Every Heart Restored

A Wife's Guide to Healing in the Wake of a Husband's Sexual Sin

About the Book

Wholeness and Healing for Women Caught in the Crossfire.

As the wife of a man who is addicted to lust, pornography, or masturbation, you are not alone. Millions of men can’t get through the day or the week without clicking on to their favorite Internet porn sites, thumbing through adult magazines, or watching sensual videos–and millions of wives suffer as a result.

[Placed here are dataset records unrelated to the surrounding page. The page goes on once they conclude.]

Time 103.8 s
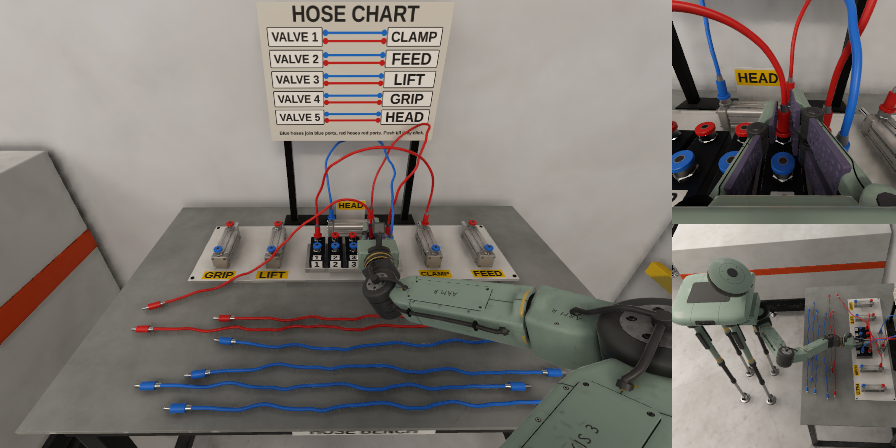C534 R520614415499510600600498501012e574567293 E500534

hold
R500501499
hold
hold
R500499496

Over the past decade, nearly 400,000 men have found inspiration and hope in Every Man’s Battle, the best-selling men’s guide to victory over sexual sin. Now, here at last is the book for every woman who has become a casualty in the fight for sexual purity. Every Heart Restored offers godly guidance and wisdom for a woman facing such personal betrayal.

“WHAT DOES GOD EXPECT FROM ME?”

“HOW CAN I TRUST AGAIN?”

“IS IT POSSIBLE TO OVERCOME PAIN AND UNFORGIVENESS?”

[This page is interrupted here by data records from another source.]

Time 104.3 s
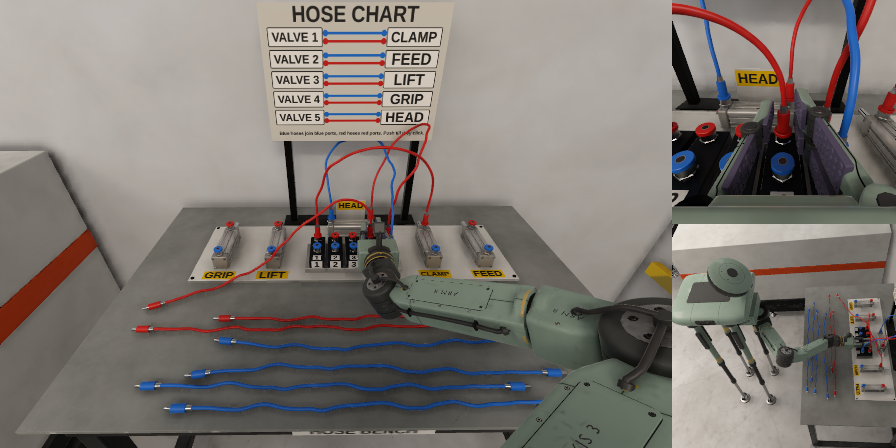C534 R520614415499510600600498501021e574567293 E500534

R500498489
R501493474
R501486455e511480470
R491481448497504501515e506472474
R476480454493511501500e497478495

“CAN MY MARRIAGE BE REBUILT?”

“WHAT IF I JUST WANT OUT?”

Filled with stories from wives and husbands at every stage in the struggle for sexual purity, Every Heart Restored addresses the questions and real-life issues that matter to you most. Whether you are facing the startling new revelation of your husband’s sin, dealing with a long-term problem, or cleaning out an old wound, Every Heart Restored will meet you where you are and guide you to healing greater than you imagine possible.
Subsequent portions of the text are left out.